Certainly, in considering the plane of experience that comprises something I call “myself” or “my life,” there are things which feel opaque to language and things which feel constituted by language. In this latter group, maybe, the group of things unimaginable without the categories and delineations by which language makes my perceptions manageable, I place the objects of Nietzsche’s concern: it is only as a fantasy, after all, that I ever find the experience of a “leaf” that has not already been clarified into the familiar conceptual category “leaf” (a category which, by itself, never accounts for this leaf’s particularities).
But every day I also run up against the experiences which do not seem to fit into the structure of words and sentences easily if at all. These experiences most often belong to what we might usually call the “interior” space: emotions, memories, the disarrayed and unwieldy thoughts taking place as I type this. But the interior-space is, of course, also forever present in the experience of objects like the leaf, because none of us goes through life thinking “now I am seeing an external object; now I am hearing another external object; now I am feeling an internal feeling.” Everything in our experience overlaps with and is affected by everything else, and indeed what makes the experience of a leaf “utterly individual” is not only its spectacular shade of orange but what takes place ‘inside us’ if it happens to combine with the evening to spark an overwhelming sense of uncertainty or the fleeting memory of a walk with an ex-lover or what have you. Okay. And these phenomena might be susceptible to description — if I were to claim that they are completely unassimilable by language then literature might be rendered impossible, and I happen to like literature very much — but the descriptions of them must always rely on proximate, pre-figured concepts, any number of combinations of which might be equally plausible in attempting to make intelligible for the addressee the experience experienced originally by the speaker or writer.

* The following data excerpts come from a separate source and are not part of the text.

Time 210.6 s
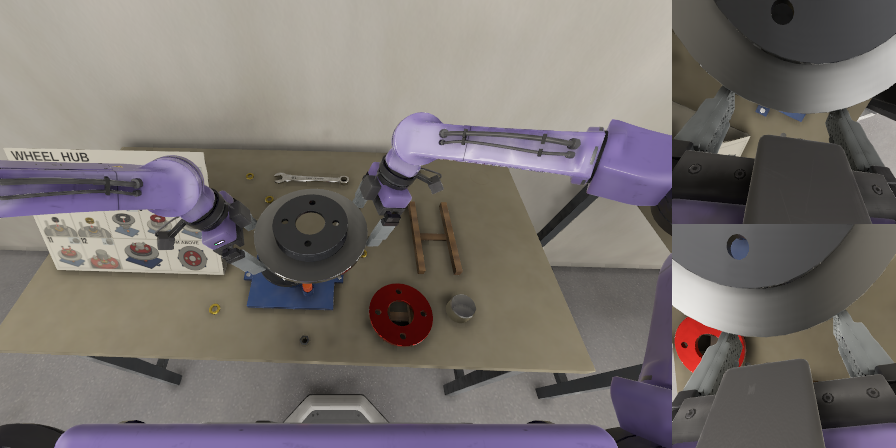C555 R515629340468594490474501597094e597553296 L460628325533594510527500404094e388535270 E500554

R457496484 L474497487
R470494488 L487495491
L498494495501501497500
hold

Even as we know that both “leaf” and, say, “joy” or “melancholy” are sounds that have been arbitrarily assigned to arbitrarily-delineated patterns of phenomena in our experience, it is much easier to imagine that “leaf” will evoke a precise and relatively unambiguous meaning from one person to another than “joy” or “melancholy,” by the very simple fact that we can easily imagine two people experiencing exactly the same leaf and probably cannot imagine two people experiencing exactly the same melancholy. And I suppose this is why in my own efforts to write in the light of these charged and difficult-to-sort ‘internal’ elements of my life, including within this piece, I find myself listing so many concrete nouns and events: these take place on the side of the experience that is readily made linguistic, while the clouds of associational and emotional context, which in actual life are inseparable from the so-called external object, always shift and dance away from the grasp of the writing.
Ahem. Am I really still here attempting to capture something in the grasp of the writing?
In this pull I find the two contradicting desires that motivate what I am doing here, now:
the yearning for language to make it possible for me to become entirely intelligible (how lonely if it can’t!) and
the desire (springing from the impossibility of satisfying that yearning…) to do away with the whole set of pictures by which we imagine intelligibility in language might be possible.
Both of these desires being doomed, I am left with glacial harmonies from a stack of books, the mystery of gardens from the day and the page that makes it (dutch bros cup crushed in safeway parking lot, burning with the feeling of inside and outside), and I am left with the air conditioner humming, an empty postcard.